The first attempt didn’t work out. A five-part program laid out all the necessary details, but it was too convoluted and loaded with confusing jargon.

So, the group reconsidered and developed ValuePath, a three-part program with more accessible language and clearer meaning.

The ValuePath program redefined Messer’s identity and how it would do business to reach the goals it identified as important.

The first part, WorkSmart, focuses on giving every person involved in a project, from the client to the electrician, a voice.

“It uses lean management processes to fully engage all of the project participants,” says Strange. “We’re going to measure that by the reliability of the promises that we make. We’re not just putting schedules on the wall and having them be static images. We’re measuring the reliability of commitments week by week on the project.”

The second part, WorkRight, focuses on helping owners have clear expectations and make informed decisions around building system performance before the project building starts.

WorkRight also focuses on ensuring all building systems are up to standard before the project is complete.

“If we say the humidity and the temperature is going to be at a certain level in a certain room, and we all agree that we’ve designed a system that is going to provide that, we don’t wait until the system is occupied to validate that that has happened,” says Strange. “We validate it from the first day.”

The third part of the ValuePath program is called WorkGuaranteed.

This focuses on giving the owner control of performance.

“Too often in construction, the construction industry is saying to the owner, ‘You need to step out of our way,’” says Strange. “We want to pull the owner in. The way we’re doing that is by sitting down with the owner’s leadership team and identifying their goals for the project, whether it is for the project not to disrupt the students when we’re working in an acting school or infection control when we’re inside a hospital.

“We put our fees at risk against the owner’s goals instead of just getting the building built, no matter how difficult the process. We’re having the owner’s goals be at the center of performance.”

While the new, three-step ValuePath has been in place internally for a while, it’s only recently been introduced to clients.

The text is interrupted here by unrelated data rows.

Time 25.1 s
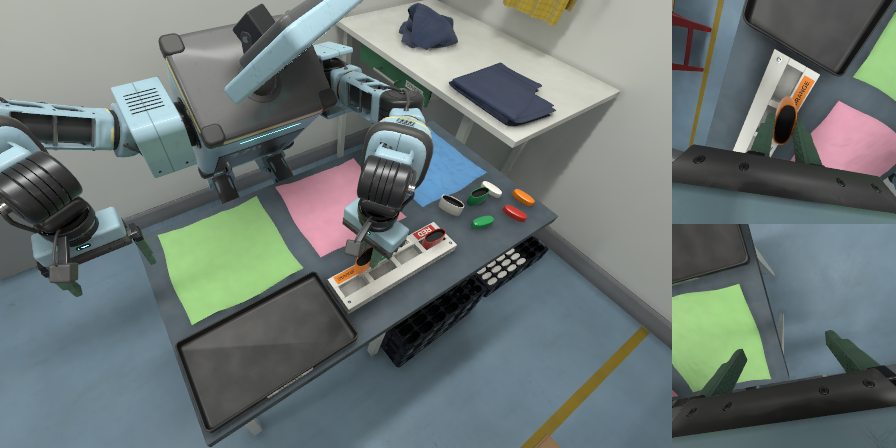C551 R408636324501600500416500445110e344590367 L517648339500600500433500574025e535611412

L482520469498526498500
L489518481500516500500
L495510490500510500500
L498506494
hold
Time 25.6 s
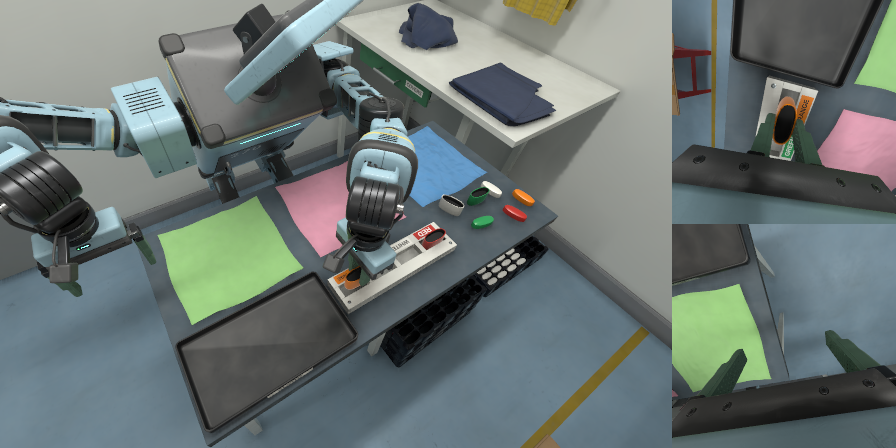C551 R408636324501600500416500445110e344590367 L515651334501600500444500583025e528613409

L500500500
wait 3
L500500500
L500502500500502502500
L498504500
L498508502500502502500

“We kind of have a bias for using things in our own lives before telling other people it’s good for them,” says Strange. “Because we perform both lump-sum and competitive, negotiated work, we’re able to test these processes when our dollars are at risk.

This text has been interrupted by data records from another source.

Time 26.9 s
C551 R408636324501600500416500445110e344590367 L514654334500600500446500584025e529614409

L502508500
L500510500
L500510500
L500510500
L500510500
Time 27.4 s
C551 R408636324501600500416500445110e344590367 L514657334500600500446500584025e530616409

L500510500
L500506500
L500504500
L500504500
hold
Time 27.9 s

“So what we’ve done is we’ve adopted processes and started applying them, and then after we have them validated, (we) ramp up the communication process around them. We didn’t want to go out and push something on the sales side until we had measurement of the results on the performance side.”

Thus far, the results have been good.

While the project continues to evolve and Strange expects ValuePath to be the work of a lifetime, preliminary results are promising. In 2003, the company brought in revenue of $404 million; in 2005, it completed more than $500 million worth of commercial construction projects.

And maybe more important, the project has helped change the way Messer employees approach new projects. It has given the company an identity that focuses construction in the right direction.

“What this is really about is taking a circle that has traditionally faced inward, where construction people dealt only with construction people, and turning that circle and facing it outward,” says Strange. “[We have to make] sure that everywhere we can, our efforts are connected directly to the owner’s purpose. I’ll tell you what that has done for us — we’re very proud of every project we do.

“We used to be in a trap of measuring progress by cubic yards — you know, 1,000 cubic yards is better than 500. But small projects can have just as much an impact on the community and on the outcomes as large projects. We know that now.”